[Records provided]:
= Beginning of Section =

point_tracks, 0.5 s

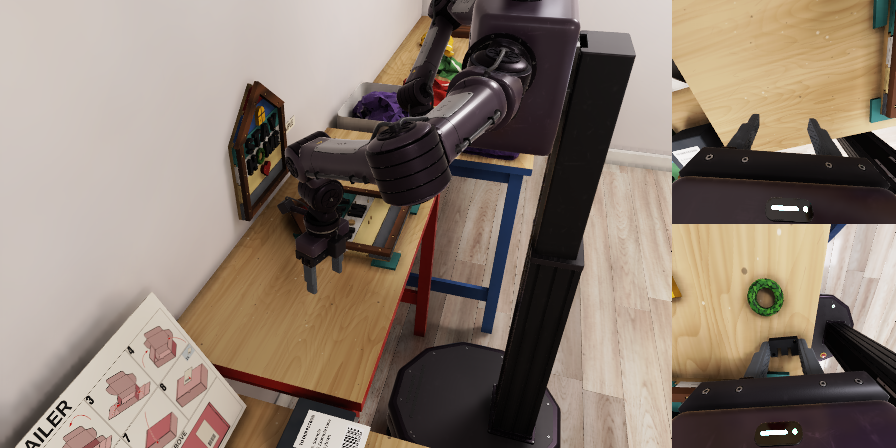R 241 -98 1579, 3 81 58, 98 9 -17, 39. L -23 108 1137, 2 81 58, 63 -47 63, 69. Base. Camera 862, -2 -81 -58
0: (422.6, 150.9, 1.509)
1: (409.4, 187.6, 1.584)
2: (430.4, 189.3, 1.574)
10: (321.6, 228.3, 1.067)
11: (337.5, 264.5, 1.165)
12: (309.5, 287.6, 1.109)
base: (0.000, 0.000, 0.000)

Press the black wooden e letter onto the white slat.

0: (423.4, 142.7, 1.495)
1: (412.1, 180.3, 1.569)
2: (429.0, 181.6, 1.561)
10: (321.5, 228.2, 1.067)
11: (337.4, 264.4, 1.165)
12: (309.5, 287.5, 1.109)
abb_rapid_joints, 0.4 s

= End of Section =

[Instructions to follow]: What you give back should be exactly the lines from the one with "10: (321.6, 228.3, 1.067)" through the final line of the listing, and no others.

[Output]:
10: (321.6, 228.3, 1.067)
11: (337.5, 264.5, 1.165)
12: (309.5, 287.6, 1.109)
base: (0.000, 0.000, 0.000)

Press the black wooden e letter onto the white slat.

0: (423.4, 142.7, 1.495)
1: (412.1, 180.3, 1.569)
2: (429.0, 181.6, 1.561)
10: (321.5, 228.2, 1.067)
11: (337.4, 264.4, 1.165)
12: (309.5, 287.5, 1.109)
abb_rapid_joints, 0.4 s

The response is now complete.